The overall shape and style of the flywheel are similar, but the pressure plates are different. Spec had F40 flywheels for the 3800 and N* long before I made mine and the placement of the pressure plate fingers once installed looks like what they did for the 3800/F40 setup with the fingers extending past the pressure plate to take up some of the excess space. My setup doesn't do that.

Spec's LS4/F40 Flywheel:


Mine:


Spec's Clutch Disk:


Mine:


Spec's Pressure Plate:


Mine:

[This message has been edited by fieroguru (edited 08-06-2017).]

fieroguru AUG 08, 08:53 PM
My new toy arrived from the UK. First thing I did was confirm 1.92 rotations of the input shaft for 1 rotation of the differential in 6th gear (vs. the 2.21 for the G6 F40). It is indeed the 3.09 final drive!
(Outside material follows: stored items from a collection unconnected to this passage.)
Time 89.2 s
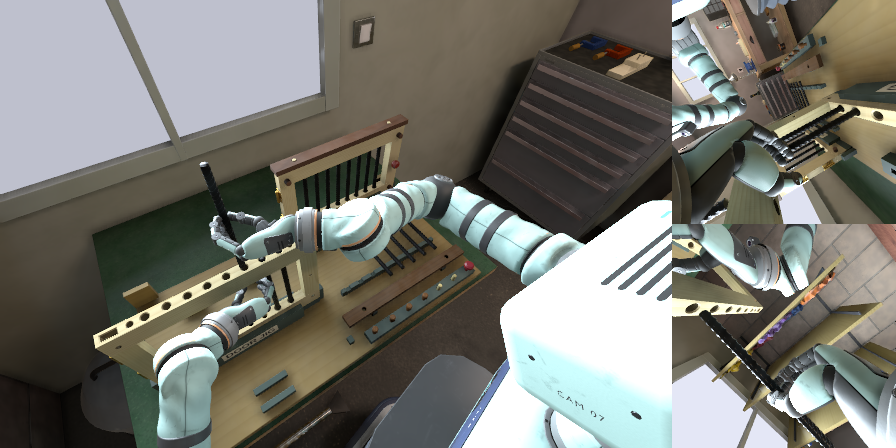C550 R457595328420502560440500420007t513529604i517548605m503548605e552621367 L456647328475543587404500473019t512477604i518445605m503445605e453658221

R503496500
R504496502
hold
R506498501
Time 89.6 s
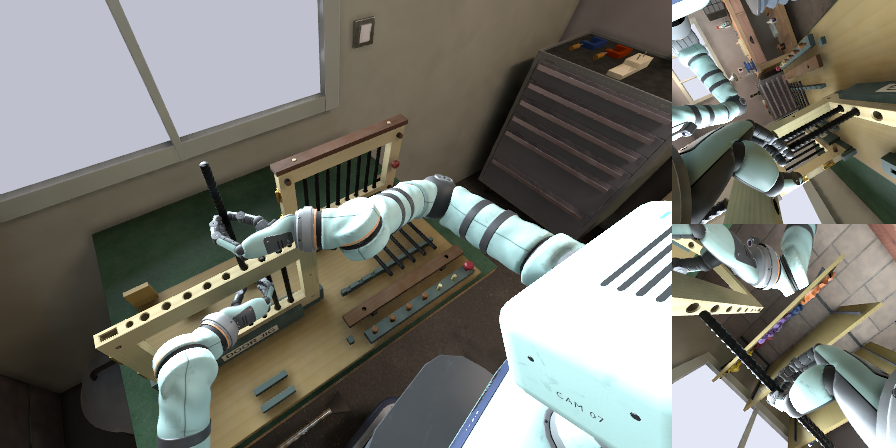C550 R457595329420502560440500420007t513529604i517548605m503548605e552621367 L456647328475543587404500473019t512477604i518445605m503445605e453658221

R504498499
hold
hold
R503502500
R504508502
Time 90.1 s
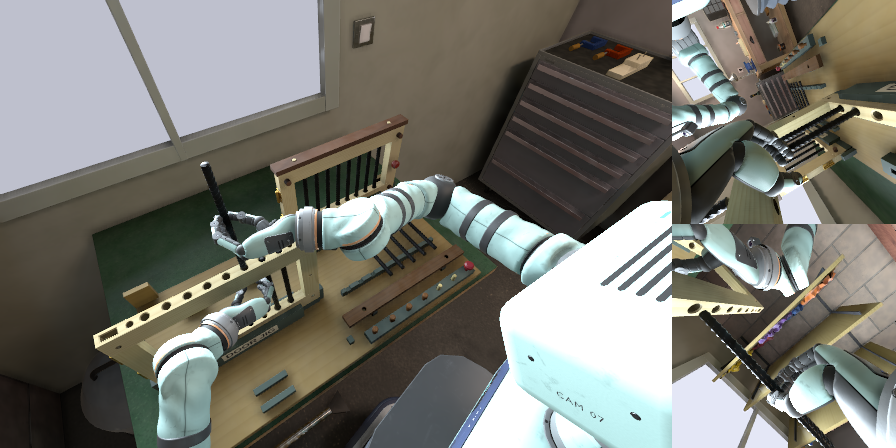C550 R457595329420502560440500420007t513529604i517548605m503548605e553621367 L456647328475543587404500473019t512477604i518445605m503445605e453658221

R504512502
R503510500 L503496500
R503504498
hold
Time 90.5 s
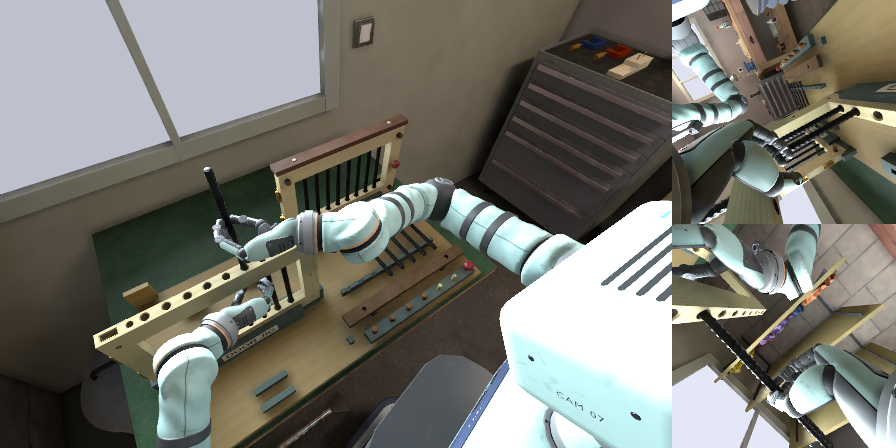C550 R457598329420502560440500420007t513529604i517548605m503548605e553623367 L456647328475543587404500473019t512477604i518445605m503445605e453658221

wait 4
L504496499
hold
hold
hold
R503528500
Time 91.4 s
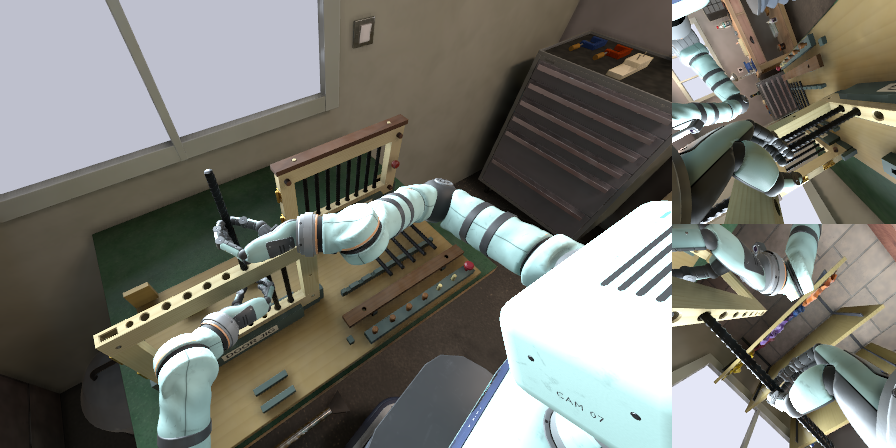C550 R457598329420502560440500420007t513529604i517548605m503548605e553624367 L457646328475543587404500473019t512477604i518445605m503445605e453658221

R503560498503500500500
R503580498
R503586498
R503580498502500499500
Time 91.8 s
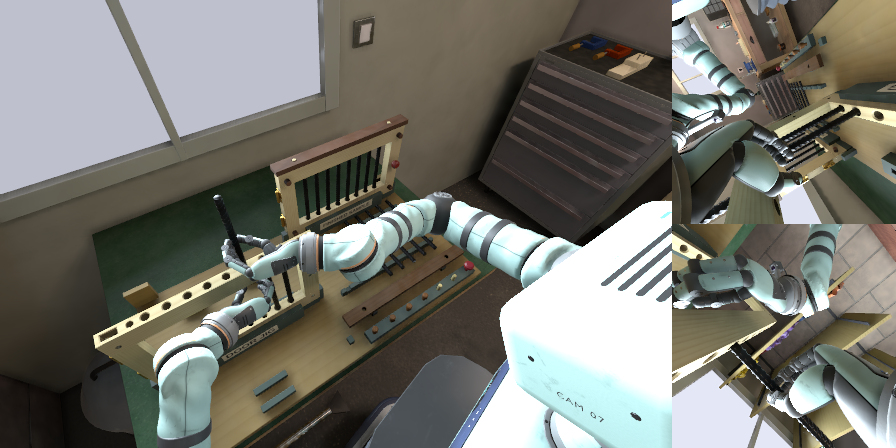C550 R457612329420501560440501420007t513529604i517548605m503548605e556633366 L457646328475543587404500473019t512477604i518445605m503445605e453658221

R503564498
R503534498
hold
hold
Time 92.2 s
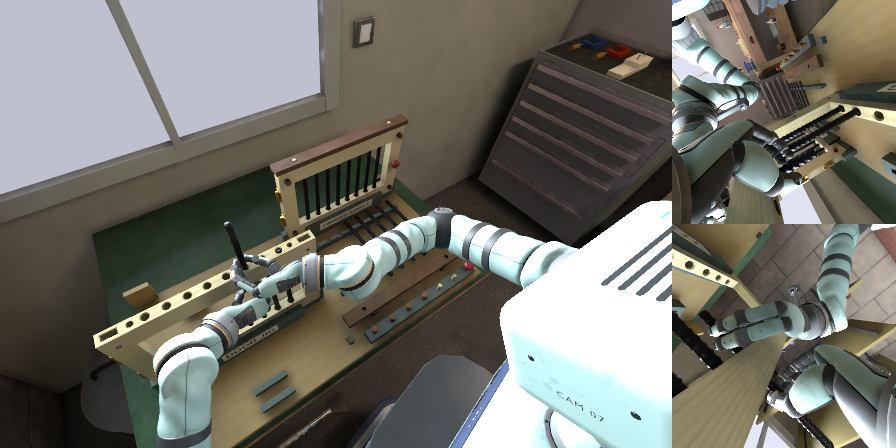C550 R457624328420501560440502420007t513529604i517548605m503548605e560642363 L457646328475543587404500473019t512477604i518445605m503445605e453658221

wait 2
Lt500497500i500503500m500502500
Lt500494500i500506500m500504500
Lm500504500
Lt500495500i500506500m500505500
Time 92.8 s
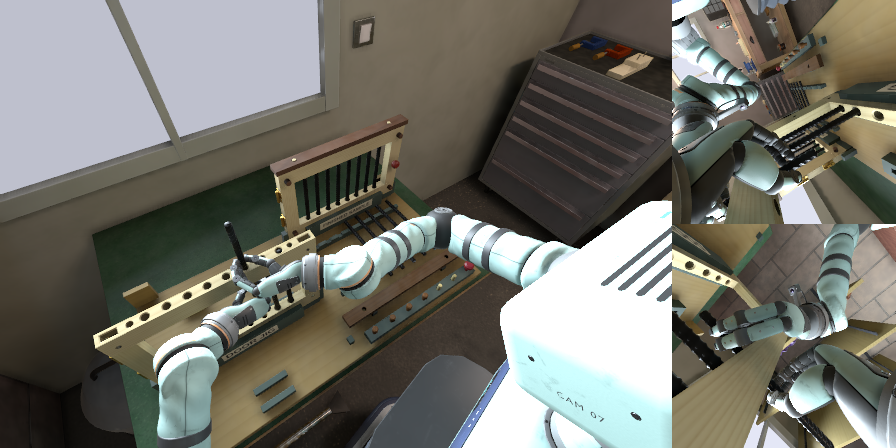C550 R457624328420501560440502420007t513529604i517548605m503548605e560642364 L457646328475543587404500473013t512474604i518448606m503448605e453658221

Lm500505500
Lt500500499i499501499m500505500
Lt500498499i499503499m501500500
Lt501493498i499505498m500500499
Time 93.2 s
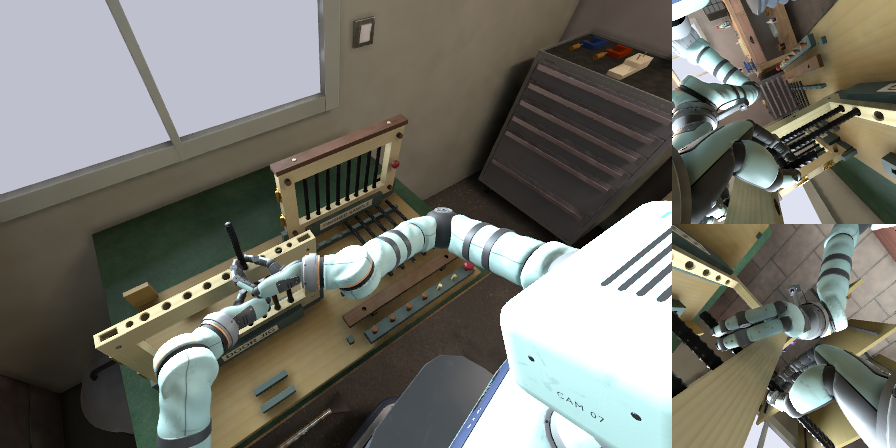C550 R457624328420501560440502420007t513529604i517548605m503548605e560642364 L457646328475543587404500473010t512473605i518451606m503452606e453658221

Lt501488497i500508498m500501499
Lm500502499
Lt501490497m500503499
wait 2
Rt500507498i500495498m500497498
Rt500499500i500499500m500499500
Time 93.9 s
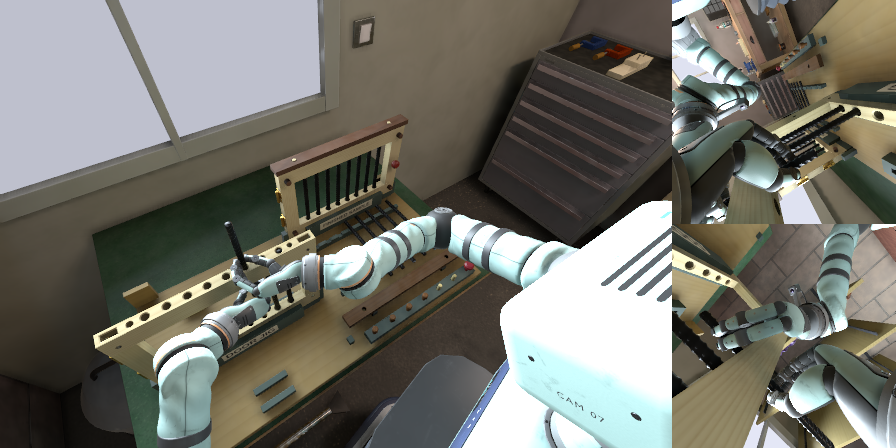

Some obvious differences from the G6 F40...
Bellhousing pattern is different.
Shifter setup uses a 2 bolt flange vs. the 3 bolt setup
HTOB connection is different
No VSS sensor
Reverse switch is in a different position
Differential bolt pattern on bellhousing side is different (looks like it has the bosses for the AWD setup)
Gearside of the differential has a lot more ribbing/reinforcement

Originally, I just wanted the swap the final drive to the G6 F40 case, but now I might have to explore swapping the gearside of the transmission case as well. To do that I will have to rework my rear transmission mount, shifter bracket, extend the reverse light wires, do "something" for the VSS and there might be some other issues with the mounting of the catch can and ecm. The extra ribbing might interfere with the cradle some as well.

Bellhousing:


Differential bolt bosses on the bellhousing side:



Ribbing on gear side of differential:



Shifter mounting flange:




Front side of transmission:

[This message has been edited by fieroguru (edited 08-08-2017).]

Trinten AUG 09, 05:04 PM
I'm going to ask 'the dumb question' -- is it impossible or more difficult to swap all the guts from one case into the other? I imagine the exterior changes were for getting it to work in UK chassis... but excluding the gear ratio, wouldn't all the internal dimensions of the cases be the same?
fieroguru AUG 09, 05:39 PM

quote
Originally posted by Trinten:

I'm going to ask 'the dumb question' -- is it impossible or more difficult to swap all the guts from one case into the other? I imagine the exterior changes were for getting it to work in UK chassis... but excluding the gear ratio, wouldn't all the internal dimensions of the cases be the same?



In theory you "should" be able to do a complete guts swap from one case to the other, but that needs to be verified to know for sure. The primary issue with that is that the guts swap would get you the 3.09 final drive, but it would also bring over an even crappier 1st gear.

To get the hybrid gear setup, I will have to tear down the input shaft, both intermediate shafts, and swap over the differential gear. That just gets the desired ratios. At that point it shouldn't matter which case I use, but GM changed the shifter setup to reduce the neutral rattle, and the later model case appears to be stronger. If I want these additional benefits, then I will need to do the additional work to use the later model gear side case.

code:

Trans Final Drive 1st 2nd 3rd 4th 5th 6th
G6 3.55 3.77 2.04 1.32 0.95 0.76 0.62
MYJ 3.09 4.17 2.13 1.32 0.95 0.76 0.62

Hybrid 3.09 3.77 2.04 1.32 0.95 0.76 0.62


Trinten AUG 09, 07:52 PM
Got it, so to use the old case and get all the ratios you want, it would be more work because of a more involved tear-down. And to your point, the new case may be much stronger (which I think makes sense, since AWD would be heavier shock loading, right?)